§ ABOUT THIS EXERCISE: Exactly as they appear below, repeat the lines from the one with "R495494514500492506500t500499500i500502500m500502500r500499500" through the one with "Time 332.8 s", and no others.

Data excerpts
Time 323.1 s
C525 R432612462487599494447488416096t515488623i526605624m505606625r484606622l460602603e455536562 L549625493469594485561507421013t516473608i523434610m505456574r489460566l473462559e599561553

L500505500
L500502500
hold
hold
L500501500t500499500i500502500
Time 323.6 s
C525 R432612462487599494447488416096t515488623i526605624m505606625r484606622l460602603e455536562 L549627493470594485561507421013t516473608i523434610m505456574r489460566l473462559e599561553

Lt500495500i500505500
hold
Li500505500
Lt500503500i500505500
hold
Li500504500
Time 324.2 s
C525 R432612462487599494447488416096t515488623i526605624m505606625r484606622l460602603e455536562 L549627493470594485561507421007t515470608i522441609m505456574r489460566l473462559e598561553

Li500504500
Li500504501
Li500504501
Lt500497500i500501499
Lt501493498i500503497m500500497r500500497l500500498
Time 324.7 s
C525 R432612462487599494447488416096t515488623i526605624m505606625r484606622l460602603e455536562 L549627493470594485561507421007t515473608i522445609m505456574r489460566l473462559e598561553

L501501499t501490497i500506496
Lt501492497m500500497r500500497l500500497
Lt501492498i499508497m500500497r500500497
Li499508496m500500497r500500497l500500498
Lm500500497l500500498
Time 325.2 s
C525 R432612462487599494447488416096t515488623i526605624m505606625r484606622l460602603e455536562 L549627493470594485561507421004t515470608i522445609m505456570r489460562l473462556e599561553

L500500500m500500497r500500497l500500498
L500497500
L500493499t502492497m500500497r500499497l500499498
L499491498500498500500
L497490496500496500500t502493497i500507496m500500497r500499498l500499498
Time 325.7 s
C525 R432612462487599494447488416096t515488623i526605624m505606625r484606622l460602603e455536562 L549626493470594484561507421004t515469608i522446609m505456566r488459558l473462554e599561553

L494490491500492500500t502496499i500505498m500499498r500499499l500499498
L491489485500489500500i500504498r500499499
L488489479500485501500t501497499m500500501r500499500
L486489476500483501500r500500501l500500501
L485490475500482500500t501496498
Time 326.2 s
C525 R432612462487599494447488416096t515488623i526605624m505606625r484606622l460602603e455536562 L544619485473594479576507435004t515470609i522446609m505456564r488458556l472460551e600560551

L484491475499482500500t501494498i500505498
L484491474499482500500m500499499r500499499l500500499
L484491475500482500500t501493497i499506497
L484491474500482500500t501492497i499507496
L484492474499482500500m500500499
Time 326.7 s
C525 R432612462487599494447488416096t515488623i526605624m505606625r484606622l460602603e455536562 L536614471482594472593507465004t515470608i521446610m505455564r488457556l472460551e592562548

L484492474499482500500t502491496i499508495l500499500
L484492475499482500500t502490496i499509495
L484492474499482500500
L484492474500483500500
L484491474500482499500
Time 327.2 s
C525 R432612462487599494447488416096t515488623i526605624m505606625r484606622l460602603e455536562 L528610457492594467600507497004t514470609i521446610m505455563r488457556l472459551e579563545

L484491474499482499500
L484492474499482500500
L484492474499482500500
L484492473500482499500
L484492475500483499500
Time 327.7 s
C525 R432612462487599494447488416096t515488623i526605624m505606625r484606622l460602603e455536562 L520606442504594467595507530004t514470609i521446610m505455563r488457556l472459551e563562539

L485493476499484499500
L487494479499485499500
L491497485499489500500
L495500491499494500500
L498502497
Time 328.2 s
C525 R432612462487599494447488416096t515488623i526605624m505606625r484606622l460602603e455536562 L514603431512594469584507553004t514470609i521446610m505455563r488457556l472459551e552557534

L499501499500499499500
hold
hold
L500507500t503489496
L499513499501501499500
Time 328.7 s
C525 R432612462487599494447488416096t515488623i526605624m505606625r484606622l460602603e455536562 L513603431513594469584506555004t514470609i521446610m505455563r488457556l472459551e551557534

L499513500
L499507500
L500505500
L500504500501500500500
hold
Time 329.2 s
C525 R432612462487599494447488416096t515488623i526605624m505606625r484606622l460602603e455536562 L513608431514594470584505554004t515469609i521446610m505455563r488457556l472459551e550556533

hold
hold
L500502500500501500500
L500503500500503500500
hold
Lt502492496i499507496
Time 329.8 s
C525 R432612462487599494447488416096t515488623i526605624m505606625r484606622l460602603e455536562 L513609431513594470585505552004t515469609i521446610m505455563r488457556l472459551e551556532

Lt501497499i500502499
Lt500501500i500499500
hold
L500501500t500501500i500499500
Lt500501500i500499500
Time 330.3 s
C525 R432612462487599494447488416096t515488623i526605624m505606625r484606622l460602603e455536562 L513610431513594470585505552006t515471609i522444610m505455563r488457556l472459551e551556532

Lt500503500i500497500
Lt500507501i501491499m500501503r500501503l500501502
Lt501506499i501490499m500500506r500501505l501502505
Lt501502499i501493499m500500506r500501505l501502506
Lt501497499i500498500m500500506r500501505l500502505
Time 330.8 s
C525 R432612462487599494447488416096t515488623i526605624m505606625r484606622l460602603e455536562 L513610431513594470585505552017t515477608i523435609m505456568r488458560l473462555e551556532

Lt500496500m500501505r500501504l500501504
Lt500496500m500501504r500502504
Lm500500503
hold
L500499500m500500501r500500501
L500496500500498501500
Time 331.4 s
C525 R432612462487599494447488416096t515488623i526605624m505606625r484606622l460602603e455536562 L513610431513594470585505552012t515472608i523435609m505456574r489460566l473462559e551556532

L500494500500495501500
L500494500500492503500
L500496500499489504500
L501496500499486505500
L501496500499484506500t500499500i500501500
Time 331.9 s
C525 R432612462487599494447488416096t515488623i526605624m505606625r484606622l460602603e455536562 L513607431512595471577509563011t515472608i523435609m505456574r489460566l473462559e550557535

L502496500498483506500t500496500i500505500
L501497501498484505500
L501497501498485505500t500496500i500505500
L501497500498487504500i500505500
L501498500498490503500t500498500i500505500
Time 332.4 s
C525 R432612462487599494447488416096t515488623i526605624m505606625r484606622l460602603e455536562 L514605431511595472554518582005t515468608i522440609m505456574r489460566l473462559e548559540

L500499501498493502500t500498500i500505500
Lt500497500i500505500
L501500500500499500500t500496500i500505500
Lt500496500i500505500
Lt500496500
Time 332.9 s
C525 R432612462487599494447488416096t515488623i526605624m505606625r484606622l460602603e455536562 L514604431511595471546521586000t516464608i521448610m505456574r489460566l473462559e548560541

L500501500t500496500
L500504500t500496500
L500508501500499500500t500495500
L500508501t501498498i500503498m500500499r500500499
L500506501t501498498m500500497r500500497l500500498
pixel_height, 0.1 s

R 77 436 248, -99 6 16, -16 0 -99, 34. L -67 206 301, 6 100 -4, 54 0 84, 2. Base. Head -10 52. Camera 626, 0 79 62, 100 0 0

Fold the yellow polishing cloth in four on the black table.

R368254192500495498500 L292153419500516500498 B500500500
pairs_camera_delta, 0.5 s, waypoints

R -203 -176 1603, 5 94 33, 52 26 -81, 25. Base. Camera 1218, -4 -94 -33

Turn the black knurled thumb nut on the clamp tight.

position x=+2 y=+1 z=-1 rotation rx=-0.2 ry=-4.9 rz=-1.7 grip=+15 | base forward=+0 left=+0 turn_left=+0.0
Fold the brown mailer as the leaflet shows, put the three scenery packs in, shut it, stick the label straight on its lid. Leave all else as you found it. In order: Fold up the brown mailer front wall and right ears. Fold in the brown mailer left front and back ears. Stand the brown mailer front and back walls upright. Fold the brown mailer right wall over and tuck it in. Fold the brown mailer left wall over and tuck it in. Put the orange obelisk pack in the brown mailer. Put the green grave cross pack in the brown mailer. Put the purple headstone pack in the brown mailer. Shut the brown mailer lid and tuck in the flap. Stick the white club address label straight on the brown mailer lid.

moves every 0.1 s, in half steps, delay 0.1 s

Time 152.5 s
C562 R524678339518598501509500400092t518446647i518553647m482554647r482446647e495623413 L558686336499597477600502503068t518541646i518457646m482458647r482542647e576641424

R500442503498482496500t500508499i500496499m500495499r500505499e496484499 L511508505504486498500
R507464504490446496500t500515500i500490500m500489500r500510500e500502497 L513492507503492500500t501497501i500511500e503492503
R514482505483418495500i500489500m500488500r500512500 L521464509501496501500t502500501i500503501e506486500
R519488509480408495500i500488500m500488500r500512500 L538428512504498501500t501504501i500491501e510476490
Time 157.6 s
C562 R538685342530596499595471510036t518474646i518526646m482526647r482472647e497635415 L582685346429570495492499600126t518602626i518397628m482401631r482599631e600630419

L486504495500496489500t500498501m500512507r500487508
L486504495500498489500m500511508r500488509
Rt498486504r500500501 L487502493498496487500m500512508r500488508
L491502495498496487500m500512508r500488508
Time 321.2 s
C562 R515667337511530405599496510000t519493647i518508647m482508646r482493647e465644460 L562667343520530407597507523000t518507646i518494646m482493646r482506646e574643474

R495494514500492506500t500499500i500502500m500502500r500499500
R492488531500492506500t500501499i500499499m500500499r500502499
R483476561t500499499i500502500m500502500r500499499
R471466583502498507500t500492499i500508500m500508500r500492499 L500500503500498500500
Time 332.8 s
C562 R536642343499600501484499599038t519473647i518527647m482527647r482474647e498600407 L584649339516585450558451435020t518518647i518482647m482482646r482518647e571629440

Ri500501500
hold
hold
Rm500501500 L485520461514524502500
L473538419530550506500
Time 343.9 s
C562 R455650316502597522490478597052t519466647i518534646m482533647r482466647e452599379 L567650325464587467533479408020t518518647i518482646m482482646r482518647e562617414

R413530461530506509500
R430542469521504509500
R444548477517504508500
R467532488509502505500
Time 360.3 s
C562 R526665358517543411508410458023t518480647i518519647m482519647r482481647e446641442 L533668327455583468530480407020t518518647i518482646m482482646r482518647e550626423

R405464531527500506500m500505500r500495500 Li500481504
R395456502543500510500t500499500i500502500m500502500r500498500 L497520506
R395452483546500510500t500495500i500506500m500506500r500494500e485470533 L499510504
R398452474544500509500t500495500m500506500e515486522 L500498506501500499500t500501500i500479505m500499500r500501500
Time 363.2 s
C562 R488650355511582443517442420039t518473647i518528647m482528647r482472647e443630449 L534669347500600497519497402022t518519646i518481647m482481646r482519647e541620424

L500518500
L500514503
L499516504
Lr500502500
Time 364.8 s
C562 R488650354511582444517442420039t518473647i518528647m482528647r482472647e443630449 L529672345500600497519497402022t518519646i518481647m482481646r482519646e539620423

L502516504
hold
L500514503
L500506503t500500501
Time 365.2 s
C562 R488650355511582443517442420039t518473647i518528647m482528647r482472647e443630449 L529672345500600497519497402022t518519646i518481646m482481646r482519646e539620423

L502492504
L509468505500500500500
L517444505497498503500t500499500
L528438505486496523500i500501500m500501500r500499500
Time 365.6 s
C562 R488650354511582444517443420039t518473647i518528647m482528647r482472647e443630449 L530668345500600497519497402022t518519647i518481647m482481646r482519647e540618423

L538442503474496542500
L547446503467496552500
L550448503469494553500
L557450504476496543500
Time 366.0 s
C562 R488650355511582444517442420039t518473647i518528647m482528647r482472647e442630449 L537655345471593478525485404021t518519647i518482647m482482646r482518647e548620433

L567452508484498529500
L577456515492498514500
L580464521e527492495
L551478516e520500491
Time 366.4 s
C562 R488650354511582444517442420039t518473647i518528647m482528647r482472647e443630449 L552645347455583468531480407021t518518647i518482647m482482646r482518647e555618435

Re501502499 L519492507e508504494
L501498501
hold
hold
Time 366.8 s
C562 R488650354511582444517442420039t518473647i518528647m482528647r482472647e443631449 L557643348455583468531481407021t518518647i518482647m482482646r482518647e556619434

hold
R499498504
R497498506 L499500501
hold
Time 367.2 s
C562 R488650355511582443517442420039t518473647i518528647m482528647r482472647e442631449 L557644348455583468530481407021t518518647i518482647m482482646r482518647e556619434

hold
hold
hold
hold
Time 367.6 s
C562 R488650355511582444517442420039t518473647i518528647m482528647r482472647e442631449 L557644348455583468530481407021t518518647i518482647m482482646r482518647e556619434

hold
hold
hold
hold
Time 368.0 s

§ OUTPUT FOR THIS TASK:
R495494514500492506500t500499500i500502500m500502500r500499500
R492488531500492506500t500501499i500499499m500500499r500502499
R483476561t500499499i500502500m500502500r500499499
R471466583502498507500t500492499i500508500m500508500r500492499 L500500503500498500500
Time 332.8 s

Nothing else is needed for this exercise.